Word Ladder
Problem Statement
Given a beginWord, an endWord, and a list of words (wordList), find the length of the shortest transformation sequence from beginWord to endWord where:
- Only one letter can be changed at a time.
- Each transformed word must exist in the wordList.
Return 0 if no transformation is possible.
Example:
- Input:
beginWord = "hit", endWord = "cog", wordList = ["hot","dot","dog","lot","log","cog"] - Output:
5(hit → hot → dot → dog → cog)
Noob-Friendly Explanation
Imagine a word game: starting from one word, you can change exactly ONE letter at a time, and each new word must be a real word from a dictionary. You want to reach the target word in the fewest steps possible.
Think of every word as a node in a graph. Two words are connected if they differ by exactly one letter. Now the problem becomes: find the shortest path from the start word to the end word. BFS is perfect for this!
Approach 1: Brute Force (BFS with Word Comparison)
Intuition
Use BFS. For each word in the queue, compare it with every word in the list to find words that differ by exactly one letter. This comparison is O(M) per pair where M is word length.
Algorithm
- Add beginWord to queue with level 1.
- Use a set for quick lookups.
- For each word, compare with all words in the list.
- If a word differs by one letter and hasn't been used, add to queue.
- If we reach endWord, return the level.
import java.util.*;
public class WordLadderBruteForce {
public static int ladderLength(String beginWord, String endWord, List<String> wordList) {
Set<String> wordSet = new HashSet<>(wordList);
if (!wordSet.contains(endWord)) return 0;
Queue<String> queue = new LinkedList<>();
Set<String> visited = new HashSet<>();
queue.add(beginWord);
visited.add(beginWord);
int level = 1;
while (!queue.isEmpty()) {
int size = queue.size();
for (int i = 0; i < size; i++) {
String word = queue.poll();
if (word.equals(endWord)) return level;
// Compare with every word in the set
Iterator<String> it = wordSet.iterator();
while (it.hasNext()) {
String candidate = it.next();
if (!visited.contains(candidate) && differsByOne(word, candidate)) {
visited.add(candidate);
queue.add(candidate);
}
}
}
level++;
}
return 0;
}
static boolean differsByOne(String a, String b) {
if (a.length() != b.length()) return false;
int diff = 0;
for (int i = 0; i < a.length(); i++) {
if (a.charAt(i) != b.charAt(i)) diff++;
if (diff > 1) return false;
}
return diff == 1;
}
public static void main(String[] args) {
List<String> wordList = Arrays.asList("hot","dot","dog","lot","log","cog");
System.out.println(ladderLength("hit", "cog", wordList)); // 5
}
}Complexity Analysis
- Time Complexity: O(N * M * 26) in the worst case, but comparing with all N words at each step makes it O(N^2 * M).

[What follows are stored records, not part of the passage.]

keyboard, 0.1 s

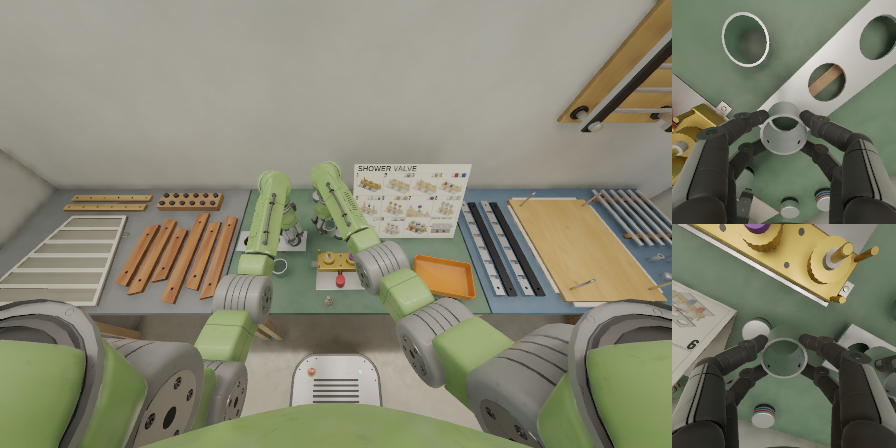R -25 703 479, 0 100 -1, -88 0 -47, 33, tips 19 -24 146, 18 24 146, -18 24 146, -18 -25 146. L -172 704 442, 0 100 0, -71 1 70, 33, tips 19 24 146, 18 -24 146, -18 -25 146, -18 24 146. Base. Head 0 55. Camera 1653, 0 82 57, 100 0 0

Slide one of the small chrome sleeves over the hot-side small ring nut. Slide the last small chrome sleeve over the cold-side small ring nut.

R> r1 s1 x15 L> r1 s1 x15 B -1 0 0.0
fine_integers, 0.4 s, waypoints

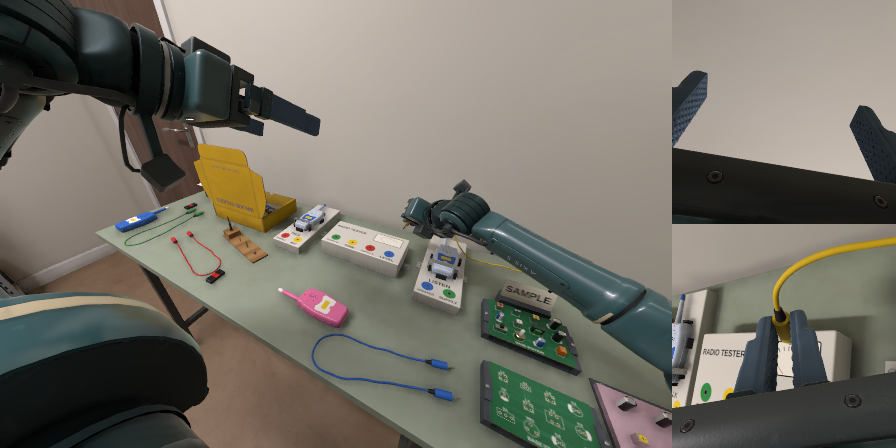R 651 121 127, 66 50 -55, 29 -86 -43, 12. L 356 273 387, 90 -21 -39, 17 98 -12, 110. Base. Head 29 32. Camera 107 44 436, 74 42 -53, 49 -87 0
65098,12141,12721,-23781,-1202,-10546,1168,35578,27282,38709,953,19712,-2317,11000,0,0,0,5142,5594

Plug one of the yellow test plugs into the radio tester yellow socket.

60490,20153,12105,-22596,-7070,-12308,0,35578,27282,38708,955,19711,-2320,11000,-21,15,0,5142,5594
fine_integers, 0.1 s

- Space Complexity: O(N * M) — for the visited set and queue.
Approach 2: Optimal (BFS with Character Replacement)
Intuition
Instead of comparing with every word, for each position in the current word, try replacing with each of the 26 letters. Check if the resulting word exists in the word set. This reduces comparisons significantly when the word list is large.
Algorithm
- Put all words in a HashSet.
- BFS from beginWord.
- For each word, try changing each character to every letter a-z.

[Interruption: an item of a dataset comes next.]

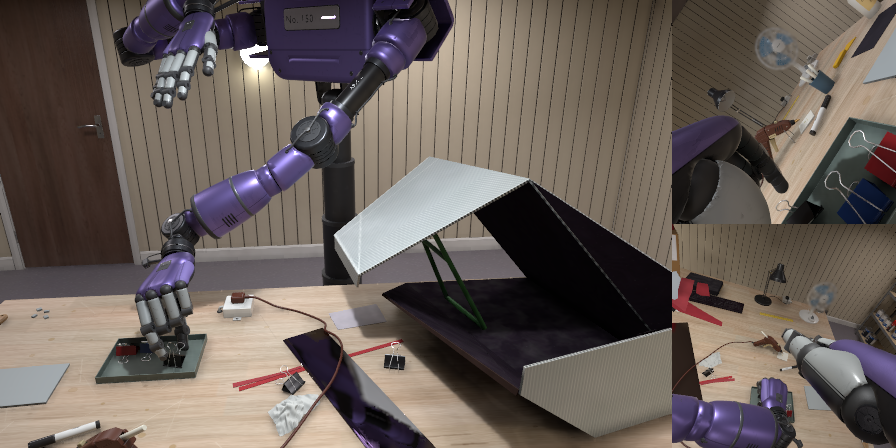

- If the new word is in the set, add to queue and remove from set (to avoid revisiting).
- Return the level when endWord is found.
import java.util.*;
public class WordLadderOptimal {
public static int ladderLength(String beginWord, String endWord, List<String> wordList) {
Set<String> wordSet = new HashSet<>(wordList);
if (!wordSet.contains(endWord)) return 0;
Queue<String> queue = new LinkedList<>();
queue.add(beginWord);
wordSet.remove(beginWord);
int level = 1;
while (!queue.isEmpty()) {
int size = queue.size();
for (int i = 0; i < size; i++) {
String word = queue.poll();
if (word.equals(endWord)) return level;
char[] chars = word.toCharArray();
for (int j = 0; j < chars.length; j++) {
char original = chars[j];
for (char c = 'a'; c <= 'z'; c++) {
if (c == original) continue;
chars[j] = c;
String newWord = new String(chars);
if (wordSet.contains(newWord)) {
queue.add(newWord);
wordSet.remove(newWord); // mark as visited
}
}
chars[j] = original; // restore
}
}
level++;
}
return 0;
}
public static void main(String[] args) {
List<String> wordList = Arrays.asList("hot","dot","dog","lot","log","cog");
System.out.println(ladderLength("hit", "cog", wordList)); // 5
}
}Complexity Analysis
- Time Complexity: O(N × M × 26) — for each word (N), we try each position (M) with 26 characters.
- Space Complexity: O(N × M) — for the set and queue storing words.